Эмансипор беззаботно взмахнул рукой: - И там, наверху, они проверят, чья башка тупее.
- А что, если...
- Вот и увидим.
- Ты не въезжаешь, Манси. Тупая башка против тупой башки - это звучит хорошо. Люблю тупые башки. Думаешь, легко жить в страхе?
Старик уставился на нее, расплываясь в ухмылке. - Лучше умирать смеясь, Феловиль.
Она встала. - Давай поищем тебе еду повкуснее. Чтобы протрезвел. Нам с тобой есть о чем потолковать.
- Нам?
- Да. Потолкуем, перейдем к сделке, а от сделки к кое-чему еще, от чего все счастливыми бывают. Трезвей, Манси. Для тебя есть много девиц, они прямо тут.
- Очень мило, - сказал он, пытаясь свести глаза. - Но девицы заставляют меня чувствовать возраст.
- Еще лучше. Тогда ты получишь нас.
- Вас?
Она подняла титьки. - Нас.
В нескольких шагах Якль попятился, увидев, как Феловиль выпячивает перед моряком груди. - Но, - шепнул он себе, - если и есть способ хорошо провести время... - Он оглянулся на других посетителей, завсегдатаев всех до одного, и заподозрил, что сам стал завсегдатаем. Типа того. Удивиться можно, как вещи, которых ты желал при жизни, сами падают в карман после смерти.
Но ведь это ж типично, не так ли? Величию лучше всего подобает пепельно-серое лицо, затянутые мглой глаза и поза, не допускающая суетливости. Даже посредственность дотянется до величия, если просто умрет. Думая в эти дни об истории, он мог мысленно представить целый ряд великих мужей и жен, всяческих героев, и ни один не был жив. Нет, они стояли, сторожа великие мгновения минувшего, слепые к последствиям и наследиям своих деяний. В чем-то себялюбиво, но на хороший манер. Смерть - способ сказать миру... "Пошел ты на хрен. Насадите себя на собственный хрен, хренакнутые хрены! Пошли на хрен навеки и если не знаете, что такое вечный хрен - глядите на нас, хренолюбы, как мы вечно хреначим и ни хрена не дадим за вас. Просто хреначим и хреначим!"

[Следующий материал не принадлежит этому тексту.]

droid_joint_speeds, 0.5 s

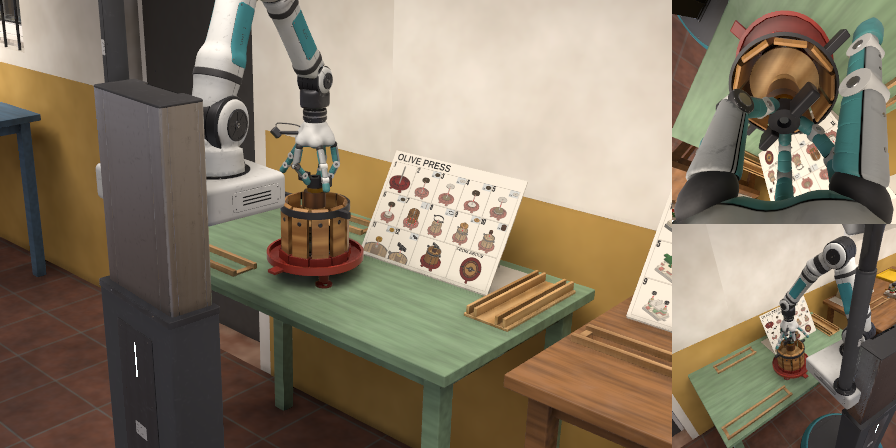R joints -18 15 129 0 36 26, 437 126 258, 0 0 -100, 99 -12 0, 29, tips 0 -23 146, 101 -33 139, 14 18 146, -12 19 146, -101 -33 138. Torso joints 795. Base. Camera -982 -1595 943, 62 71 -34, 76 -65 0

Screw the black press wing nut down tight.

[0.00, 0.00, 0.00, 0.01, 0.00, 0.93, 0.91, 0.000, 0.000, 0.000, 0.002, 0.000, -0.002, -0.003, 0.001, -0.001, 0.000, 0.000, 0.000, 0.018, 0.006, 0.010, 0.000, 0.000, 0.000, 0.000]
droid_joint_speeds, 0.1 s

Тут он подумал, не впал ли в струю гнева. Если подумать хорошенько, это бессмысленно. "Не лучше ли глотать обиды, а? Та веревка не сломала мне шею, а может сломала. Кто знает. Но убило меня удушье. Удушение, лицо синеет, язык высунулся, глаза выпучены. Вот такое удушение. Так что глотать больно.
Хрен, хочу ли я убить их всех? Хмм, трудный вопрос. Помозгуем-ка.
Ведь больше заняться нечем.
Но тот большой толстый, тащивший трупы. Это как-то тревожит. Особенно меня, который мертв, но не совсем.
Выбирая меж веревкой и парой громадных сисек, я знал бы, где задохнуться и сомневаюсь, что оказался бы одиноким в ученом мнении. Честно сомневаюсь. Спросите любого мужика. И бабу тоже. Все мы герои, почему бы не выйти вон?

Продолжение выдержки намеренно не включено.